This is another follow-up to the “Integrating influenza antigenic dynamics…” paper and is in part a response to the impressive new paper by Koel et al., where the authors use reverse genetics to identify 7 sites that appear to be responsible for the majority of antigenic evolution seen in influenza A/H3N2 from 1968 to 2003. In the “Integrating influenza antigenic dynamics…” paper I calculated the correlation between amino acid changes in the 330 sites of the HA1 region of the hemagglutinin protein. The HA1 region of the hemagglutinin protein lies on the surface of the virus particle, making it a target for the humoral immune response. Here, we see that mutations to the HA1 region correlate with antigenic distance between pairs of A/H3N2 viruses separated by at most 10 years, with a coefficient of determination of R^2 = 0.52 and an absolute predictive error of 1.61 antigenic units.

Early work by Wiley et al. identified sites within HA1 that are the main targets for specific antibodies.
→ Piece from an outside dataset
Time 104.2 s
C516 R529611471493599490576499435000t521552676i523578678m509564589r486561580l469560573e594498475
Muñoz and Deem provide an easy to incorporate list of these sites, yielding 129 sites for analysis. Here, I looked at the correlation between substitutions at these sites and antigenic distance, finding a slightly stronger correlation than with just HA1, with R^2 = 0.56 and a predictive error of 1.50 antigenic units. So we see that these 129 sites provide a stronger predictor than HA1 as whole. These sites have previously been shown to be undergo more rapid adaptive evolution than other sites on HA1 (Wolf et al.).
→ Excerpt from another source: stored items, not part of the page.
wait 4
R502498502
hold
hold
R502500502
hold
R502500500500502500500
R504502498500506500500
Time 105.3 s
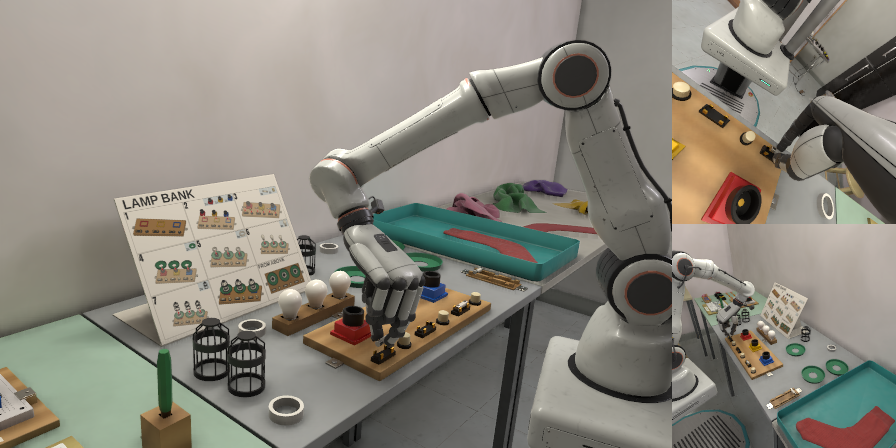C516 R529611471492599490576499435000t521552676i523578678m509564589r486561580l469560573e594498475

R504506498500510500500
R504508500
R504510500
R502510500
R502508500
The new paper by Koel et al. suggests that just 7 sites contribute to the majority of antigenic change in A/H3N2. Here, I show the correlation between substitutions at just these 7 sites and antigenic distance, yielding approximately the same strength of correlation with R^2 = 0.55 and an absolute predictive error of 1.51 antigenic units. Each substitution at one of these sites results, on average, on 1.11 units of antigenic change. There are almost certainly antigenic differences attributable to sites beyond these 7, but it’s still impressive how well these few sites work to predict antigenic distance relative to the full complement of HA1 sites.